= 74th Infantry Regiment (Poland) =

Polish military unit (1919–1944)

The 74 Upper Silesian Infantry Regiment (Polish 74 Górnośląski Pułk Piechoty) was a Polish military unit. Created during the Greater Poland Uprising, it entered the Polish Army and fought in the Polish-Soviet War and Invasion of Poland. During Operation Tempest of 1944 it was re-created by the Home Army.
==History==
===Creation and Polish-Bolshevik War===
The unit was created under the name of III Regiment of Land Defence (III pułk obrony krajowej) in 1919, as a merger of several battalions of infantry of Greater Poland. Among them were the II battalion of western Poznań, III battalion of Krotoszyn and IV battalion of eastern Poznań. On October 2, 1919, captain Kazimierz Zenkteler was assigned to the unit as the first commanding officer and the unit was renamed to IV Regiment of Land Defence. After Zenkteller was replaced by Lt. Antoni Nieborak, the unit's number was changed to I.
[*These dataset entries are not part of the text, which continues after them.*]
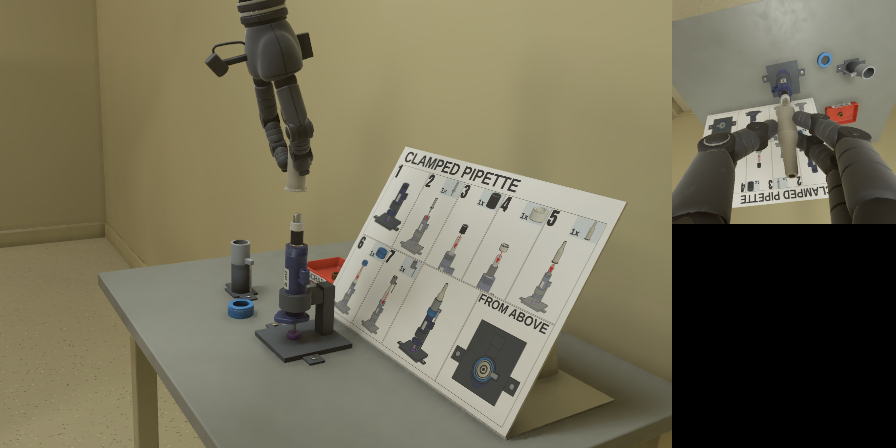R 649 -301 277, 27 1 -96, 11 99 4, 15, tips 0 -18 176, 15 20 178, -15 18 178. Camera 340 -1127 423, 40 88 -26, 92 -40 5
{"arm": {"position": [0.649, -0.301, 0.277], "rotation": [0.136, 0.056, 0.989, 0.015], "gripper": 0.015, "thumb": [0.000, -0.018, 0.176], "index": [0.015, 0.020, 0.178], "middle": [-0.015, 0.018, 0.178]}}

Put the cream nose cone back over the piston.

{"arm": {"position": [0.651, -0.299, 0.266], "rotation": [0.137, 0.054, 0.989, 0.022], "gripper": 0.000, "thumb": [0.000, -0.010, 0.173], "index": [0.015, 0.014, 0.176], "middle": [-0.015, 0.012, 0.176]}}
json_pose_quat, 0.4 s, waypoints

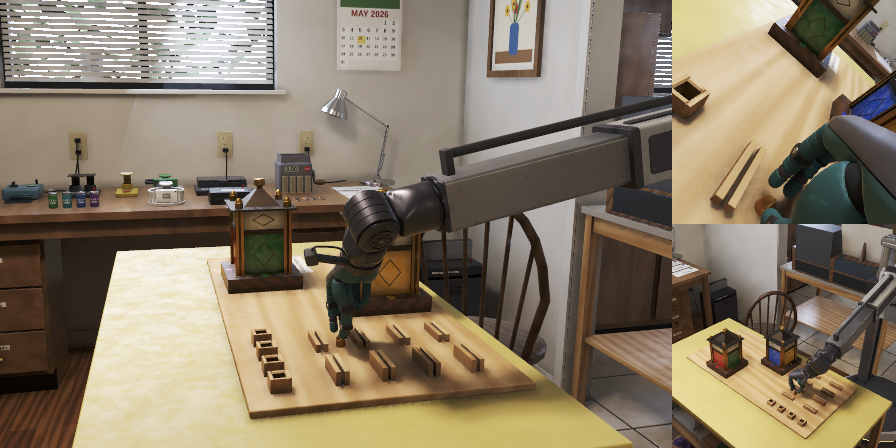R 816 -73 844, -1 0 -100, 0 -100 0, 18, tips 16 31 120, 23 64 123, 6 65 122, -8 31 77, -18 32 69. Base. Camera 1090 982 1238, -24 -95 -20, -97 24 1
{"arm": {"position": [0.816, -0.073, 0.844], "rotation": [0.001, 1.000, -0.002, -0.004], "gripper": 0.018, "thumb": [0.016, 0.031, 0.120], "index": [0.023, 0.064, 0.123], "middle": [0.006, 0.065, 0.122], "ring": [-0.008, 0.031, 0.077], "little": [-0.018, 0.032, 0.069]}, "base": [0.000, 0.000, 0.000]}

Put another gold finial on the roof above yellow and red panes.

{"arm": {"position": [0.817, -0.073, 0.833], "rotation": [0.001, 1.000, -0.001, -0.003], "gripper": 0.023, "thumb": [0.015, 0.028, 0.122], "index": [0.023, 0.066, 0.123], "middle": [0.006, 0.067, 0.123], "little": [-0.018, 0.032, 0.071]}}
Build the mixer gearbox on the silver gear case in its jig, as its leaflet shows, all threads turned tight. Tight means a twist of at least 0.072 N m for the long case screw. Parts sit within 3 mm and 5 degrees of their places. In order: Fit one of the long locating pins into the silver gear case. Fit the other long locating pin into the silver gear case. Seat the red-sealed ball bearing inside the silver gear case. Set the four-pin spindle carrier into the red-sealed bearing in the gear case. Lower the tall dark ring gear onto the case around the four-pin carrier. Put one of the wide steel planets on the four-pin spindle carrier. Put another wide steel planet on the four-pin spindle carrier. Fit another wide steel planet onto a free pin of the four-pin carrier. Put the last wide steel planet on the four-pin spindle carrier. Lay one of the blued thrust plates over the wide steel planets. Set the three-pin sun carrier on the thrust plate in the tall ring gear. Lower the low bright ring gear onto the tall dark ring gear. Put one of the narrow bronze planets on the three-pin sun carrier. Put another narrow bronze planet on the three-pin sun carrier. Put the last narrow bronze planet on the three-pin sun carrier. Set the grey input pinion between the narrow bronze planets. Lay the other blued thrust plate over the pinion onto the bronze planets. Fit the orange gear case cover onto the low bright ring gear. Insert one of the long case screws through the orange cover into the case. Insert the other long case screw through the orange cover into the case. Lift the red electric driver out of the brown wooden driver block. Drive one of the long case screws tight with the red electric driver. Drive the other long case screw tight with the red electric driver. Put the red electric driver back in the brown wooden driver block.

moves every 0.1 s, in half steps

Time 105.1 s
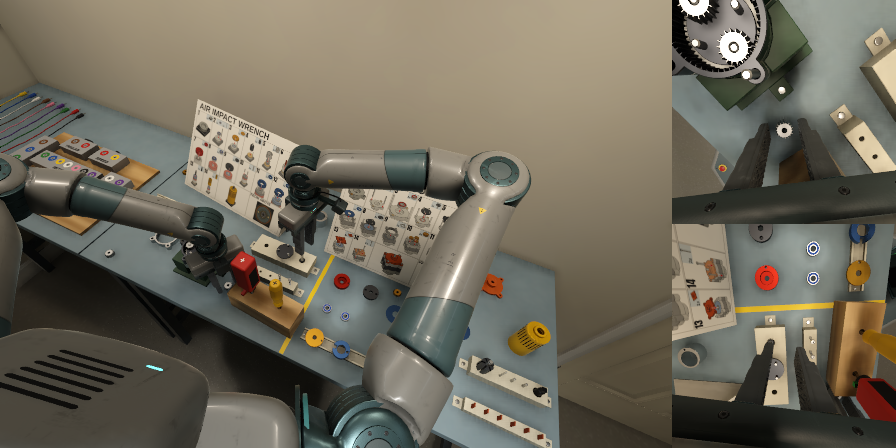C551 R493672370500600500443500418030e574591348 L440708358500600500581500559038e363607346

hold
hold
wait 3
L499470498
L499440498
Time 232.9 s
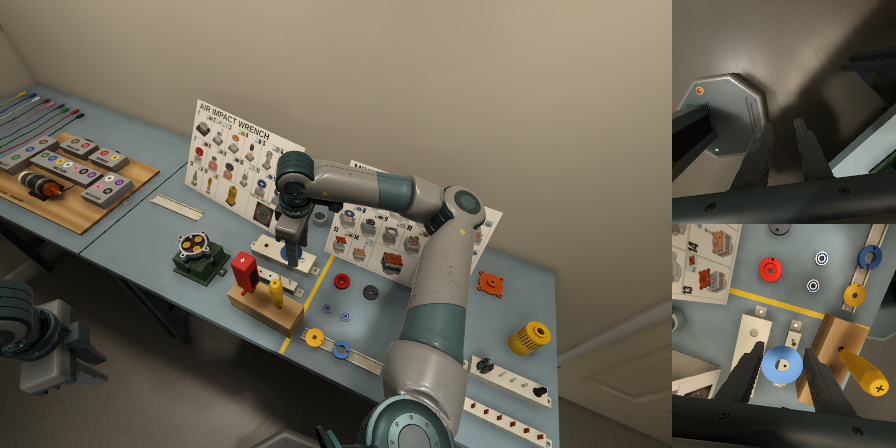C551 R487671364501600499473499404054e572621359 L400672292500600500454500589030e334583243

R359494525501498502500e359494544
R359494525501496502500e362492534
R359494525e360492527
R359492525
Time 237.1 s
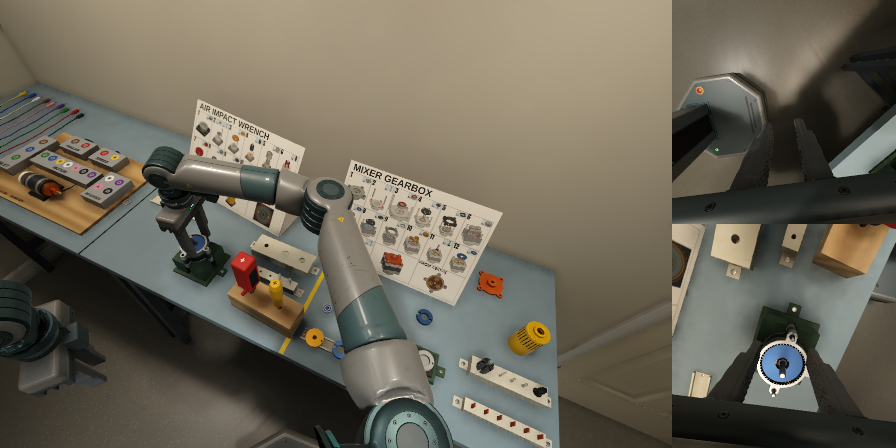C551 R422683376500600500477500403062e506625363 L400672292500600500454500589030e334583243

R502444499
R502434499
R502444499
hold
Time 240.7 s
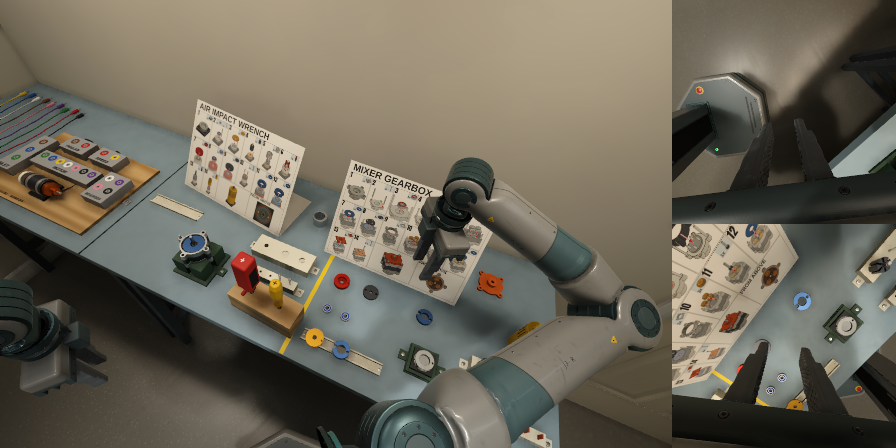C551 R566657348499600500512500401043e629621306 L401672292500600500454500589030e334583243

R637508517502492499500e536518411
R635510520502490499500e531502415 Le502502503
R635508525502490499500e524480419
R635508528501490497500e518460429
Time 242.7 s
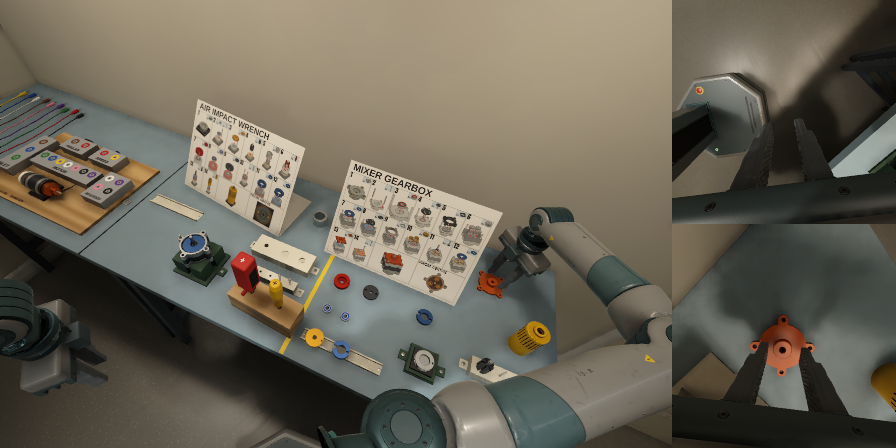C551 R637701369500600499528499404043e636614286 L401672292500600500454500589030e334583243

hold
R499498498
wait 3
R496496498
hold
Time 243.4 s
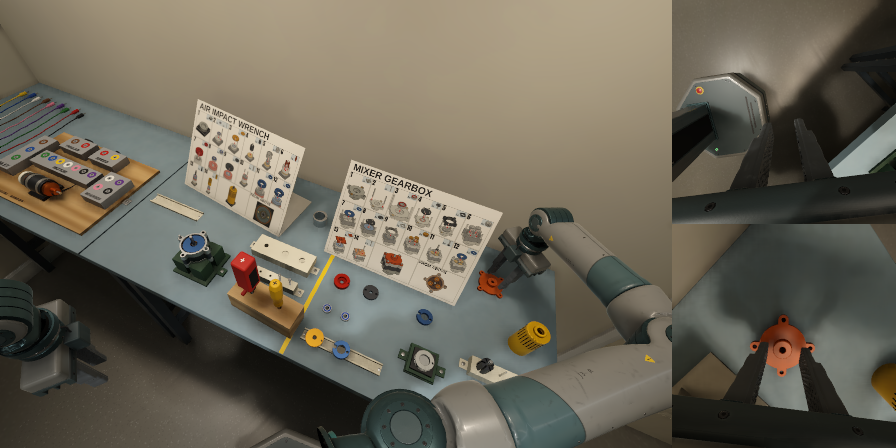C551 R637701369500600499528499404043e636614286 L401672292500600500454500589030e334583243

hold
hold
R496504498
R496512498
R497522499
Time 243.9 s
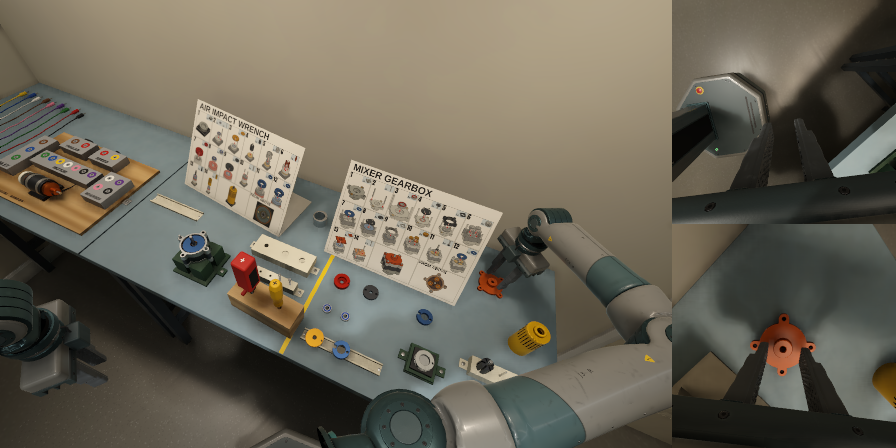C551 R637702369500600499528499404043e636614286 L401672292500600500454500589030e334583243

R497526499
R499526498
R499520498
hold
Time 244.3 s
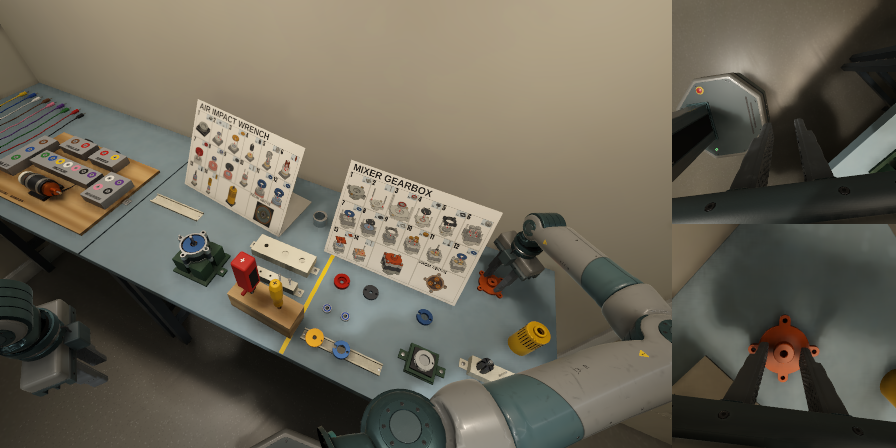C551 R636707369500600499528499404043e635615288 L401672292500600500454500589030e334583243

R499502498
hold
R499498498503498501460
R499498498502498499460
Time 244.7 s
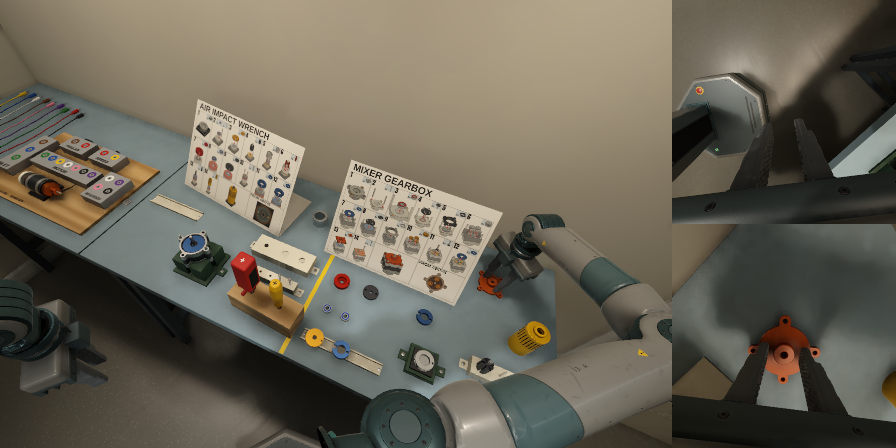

After the end of the Greater Poland Uprising the regiment was reformed, reinforced with HMGs and partially demobilized. It took part in taking over the town of Wieleń from the German administration on January 17, 1920. Again renamed, this time to 1st Reserve Regiment, it was included in the Polish Army and sent to the front of the Polish-Bolshevik War. Almost annihilated during the Battle of Grodno, it was reinforced by Lt. Lisewski it again entered combat during the Battle of the Niemen River, after which it was withdrawn to the training ground in Biedrusko. After the cease-fire and signing of the Riga peace treaty, the regiment was moved to Lubliniec on June 26, 1922.
===Interwar period===
During the interbellum, it was one of the Silesian units, with the majority of recruits coming from that region of Poland. After the secret mobilization of March 15, 1939, the regiment - until then held en cadre - was reinforced to 75% of strength and attached to Częstochowa-based Polish 7th Infantry Division. Its task in case of a possible war with Germany was to defend the town of Lubliniec, the westernmost town of Poland, which was surrounded by German territory on three sides. To do that, a line of fortifications and anti-tank obstacles was built around the town and the regiment also manned MG nests along the Polish-German border. On August 24, 1939, another 222 soldiers arrived and the unit was fully reinforced.

===Second World War===
After the outbreak of the Invasion of Poland at four o'clock in the morning on September 1, the German 46th Infantry Division crossed the border and headed towards the town. However, the German infantry and tanks were repelled and withdrew, while the task of destroying the fortified city was left to the Luftwaffe. The town was destroyed at 11 am, yet the German tank assault could not follow as the tank barrier surrounded the city. This allowed the cut-off 74th regiment to withdraw to a second line of defence in the village of Kochanowice. Heavy fighting for the town began, with the Polish MGs successfully preventing the German infantry from entering the town. The Germans suffered heavy losses, but their numerical superiority was evident and by 12.30 the Poles were pushed out of the town, with a loss of 177 men (both killed and wounded). It is estimated that the German losses were twice as high, mostly due to minefields and machinegun fire.

During the Operation Tempest of 1944, the unit was recreated by the Radom-Kielce Armia Krajowa Area and assigned to a recreated 7th Infantry Division Orzeł.